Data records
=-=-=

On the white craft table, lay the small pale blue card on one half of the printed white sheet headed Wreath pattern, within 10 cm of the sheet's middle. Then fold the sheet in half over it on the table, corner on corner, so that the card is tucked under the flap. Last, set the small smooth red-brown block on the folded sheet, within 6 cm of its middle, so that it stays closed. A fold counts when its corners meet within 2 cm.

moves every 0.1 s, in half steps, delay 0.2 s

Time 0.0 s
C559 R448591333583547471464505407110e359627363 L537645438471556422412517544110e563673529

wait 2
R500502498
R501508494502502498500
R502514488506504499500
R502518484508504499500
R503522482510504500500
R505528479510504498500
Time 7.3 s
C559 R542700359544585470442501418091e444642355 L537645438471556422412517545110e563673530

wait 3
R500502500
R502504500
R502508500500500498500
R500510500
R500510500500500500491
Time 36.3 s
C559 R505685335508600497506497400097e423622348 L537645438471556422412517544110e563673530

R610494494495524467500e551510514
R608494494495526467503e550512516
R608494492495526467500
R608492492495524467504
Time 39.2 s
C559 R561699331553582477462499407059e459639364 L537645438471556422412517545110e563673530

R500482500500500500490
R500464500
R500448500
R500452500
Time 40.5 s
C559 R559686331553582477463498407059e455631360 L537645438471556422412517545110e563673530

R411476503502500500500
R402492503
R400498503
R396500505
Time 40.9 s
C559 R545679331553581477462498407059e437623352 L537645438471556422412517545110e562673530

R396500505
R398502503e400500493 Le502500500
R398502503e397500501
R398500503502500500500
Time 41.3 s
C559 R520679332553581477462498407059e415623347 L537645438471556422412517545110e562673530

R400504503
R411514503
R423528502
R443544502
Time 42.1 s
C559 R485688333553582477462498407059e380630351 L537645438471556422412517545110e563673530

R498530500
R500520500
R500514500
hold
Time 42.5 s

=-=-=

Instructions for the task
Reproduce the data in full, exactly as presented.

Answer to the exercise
On the white craft table, lay the small pale blue card on one half of the printed white sheet headed Wreath pattern, within 10 cm of the sheet's middle. Then fold the sheet in half over it on the table, corner on corner, so that the card is tucked under the flap. Last, set the small smooth red-brown block on the folded sheet, within 6 cm of its middle, so that it stays closed. A fold counts when its corners meet within 2 cm.

moves every 0.1 s, in half steps, delay 0.2 s

Time 0.0 s
C559 R448591333583547471464505407110e359627363 L537645438471556422412517544110e563673529

wait 2
R500502498
R501508494502502498500
R502514488506504499500
R502518484508504499500
R503522482510504500500
R505528479510504498500
Time 7.3 s
C559 R542700359544585470442501418091e444642355 L537645438471556422412517545110e563673530

wait 3
R500502500
R502504500
R502508500500500498500
R500510500
R500510500500500500491
Time 36.3 s
C559 R505685335508600497506497400097e423622348 L537645438471556422412517544110e563673530

R610494494495524467500e551510514
R608494494495526467503e550512516
R608494492495526467500
R608492492495524467504
Time 39.2 s
C559 R561699331553582477462499407059e459639364 L537645438471556422412517545110e563673530

R500482500500500500490
R500464500
R500448500
R500452500
Time 40.5 s
C559 R559686331553582477463498407059e455631360 L537645438471556422412517545110e563673530

R411476503502500500500
R402492503
R400498503
R396500505
Time 40.9 s
C559 R545679331553581477462498407059e437623352 L537645438471556422412517545110e562673530

R396500505
R398502503e400500493 Le502500500
R398502503e397500501
R398500503502500500500
Time 41.3 s
C559 R520679332553581477462498407059e415623347 L537645438471556422412517545110e562673530

R400504503
R411514503
R423528502
R443544502
Time 42.1 s
C559 R485688333553582477462498407059e380630351 L537645438471556422412517545110e563673530

R498530500
R500520500
R500514500
hold
Time 42.5 s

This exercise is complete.